Dari penjelasan diatas, dapat disimpulkan bahwa kelekatan
terhadap anjing peliharaan memberikan pengaruh terhadap kompetensi
interpersonal yang dimiliki pemiliknya. Dengan memiliki kelekatan yang
tinggi terhadap anjing peliharaan, pemilik merasa lebih aman, nyaman dan
tenang baik secara fisik maupun psikologis, untuk berinteraksi dengan orang
lain. Hal ini dikarenakan dengan mengetahui bahwa anjingnya akan selalu
setia menemani dan memberikan afeksi tanpa syarat, pemilik akan mempunyai
rasa aman yang lebih tinggi, sehingga dapat dengan lebih mudah membuka
diri kepada orang lain, tanpa takut merasa terancam, cemas akan ditinggalkan
dan sendirian. Dengan membuka diri, pemilik dapat masuk dalam lingkup
partisipasi sosial yang lebih luas.
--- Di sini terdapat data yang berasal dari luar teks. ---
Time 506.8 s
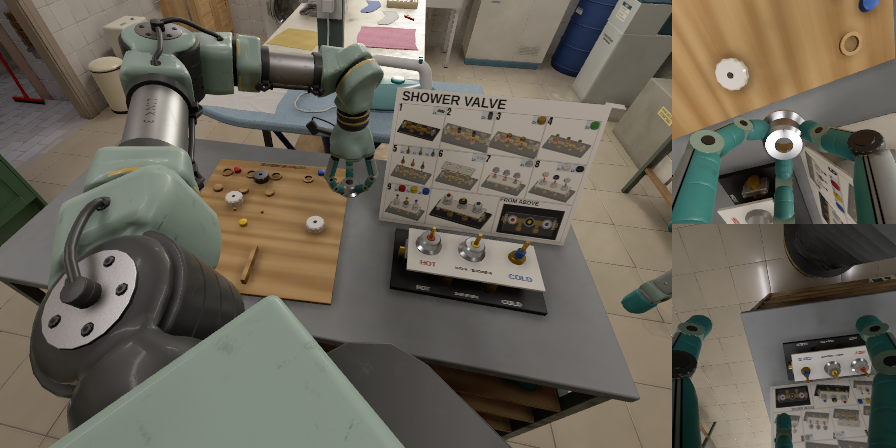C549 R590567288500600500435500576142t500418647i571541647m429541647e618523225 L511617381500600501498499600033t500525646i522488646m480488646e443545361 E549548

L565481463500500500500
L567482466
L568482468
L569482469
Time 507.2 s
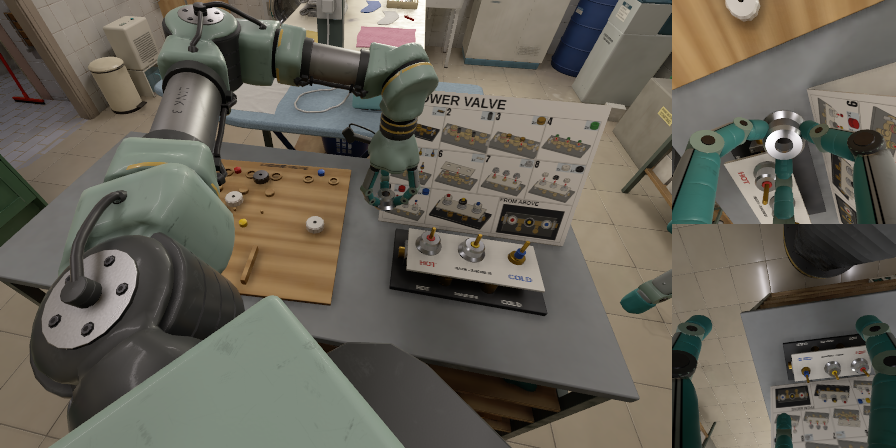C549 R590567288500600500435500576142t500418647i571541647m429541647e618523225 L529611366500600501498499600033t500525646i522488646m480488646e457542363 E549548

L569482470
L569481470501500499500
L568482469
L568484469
Melalui partisipasi sosial yang lebih luas,
kompetensi interpersonal pun semakin meningkat.
BAB V
KESIMPULAN DAN SARAN
A. Kesimpulan
Ada hubungan positif yang signifikan antara kelekatan terhadap
anjing peliharaan dan kompetensi interpersonal pemiliknya, dengan nilai
rxy= 0,529 dan p=0,000.
B. Saran
1. Bagi para pemilik anjing peliharaan
Berdasarkan hasil penelitian ini, diharapkan agar para pemilik
mampu menumbuhkan dan memelihara kelekatan terhadap anjing
peliharaannya, karena kelekatan terhadap anjing peliharaan dapat
membantu meningkatkan kompetensi interpersonalnya.
2. Bagi peneliti selanjutnya
Melihat tingginya kelekatan pemilik terhadap anjing peliharaan
dalam penelitian ini, disarankan bagi peneliti selanjutnya untuk melakukan
penelitian lebih lanjut mengenai hubungan kelekatan terhadap anjing
peliharaan dengan aspek kehidupan manusia lainnya. Selain itu, dalam
penelitian ini, peneliti tidak mengontrol faktor-faktor yang mungkin
mempengaruhi kelekatan terhadap anjing peliharaan maupun kompetensi
interpersonal. Oleh karena itu peneliti juga menyarankan kepada peneliti
selanjutnya untuk melakukan pengontrolan terhadap faktor-faktor tersebut.